The state's roads and bridges are in a "crisis" in part due to long-term neglect - Michigan ranked 44th nationally in 2005 for road expenditures - as well as a decline in gas tax revenue, which funds one-third of the general transportation fund, the report said.

Like drivers across the country, Michigan drivers have curtailed consumption in the face of rising gas prices. This has bitten into revenue generated from the state's 19-cent-per-gallon gas tax. In total gas tax revenue has declined by $65 million from 2003 through 2007, said committee members, and the decline is expected to worsen through the year.

The decline also means the state faces the loss of up to $950 million in annual federal aid starting in 2010 because it will no longer be able to meet the 20% local match needed to obtain the funding, the committee warned.

"We have a transportation network that is literally crumbling beneath us," said Gretchen Driskell, the chair of the Citizens Advisory Committee, in a release accompanying the report. "The status quo essentially guarantees our transportation system will continue to collapse."

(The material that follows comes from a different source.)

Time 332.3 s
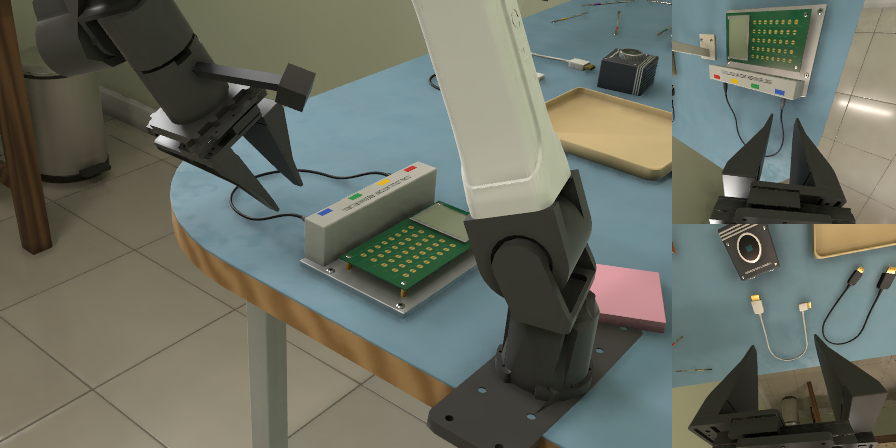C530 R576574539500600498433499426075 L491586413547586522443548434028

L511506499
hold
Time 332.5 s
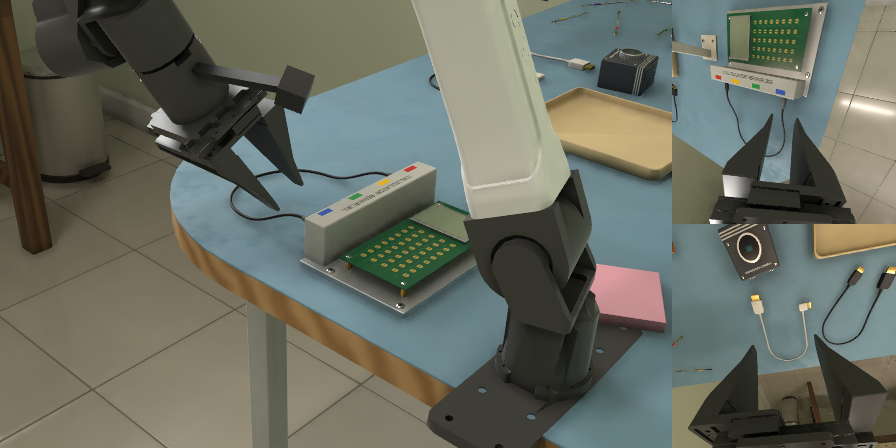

The expiration of some of the transportation department's bond programs has also contributed to the state's problems by curtailing its borrowing ability, according to Keith Ledbetter, a committee member and the director of legislative affairs with the Michigan Infrastructure and Transportation Association.

"We've borrowed all the money we can without additional revenue sources," Ledbetter said. The Build Michigan I, II, and III programs ended in recent years, and the Jobs Today program is nearing its end this year.

Michigan's gas tax funds about a third of its general transportation fund, while another third comes from vehicle registration fees and the final third from federal aid. Consumers also pay a 6% sales tax on gasoline purchases - Michigan is one of only a handful of states to include a sales tax on gas purchases - though very little of that money goes into the transportation fund.

Meanwhile, the state needs to spend an additional $470 million annually to keep its transit system in good shape and an additional $120 million to provide necessary improvements to its aeronautics system.

The task force is holding a series of public meetings and will present state officials with a list of funding alternatives in the fall.

One funding possibility is leasing public roads to private companies, Ledbetter said.

One obstacle, though, is that current federal law prohibits tolling on roads that have been paid for with federal dollars - and nearly all Michigan's roads have used federal dollars, Ledbetter said. While some states want exemptions, some members of Congress, especially those who oppose public-private partnership transactions, also oppose such tolling.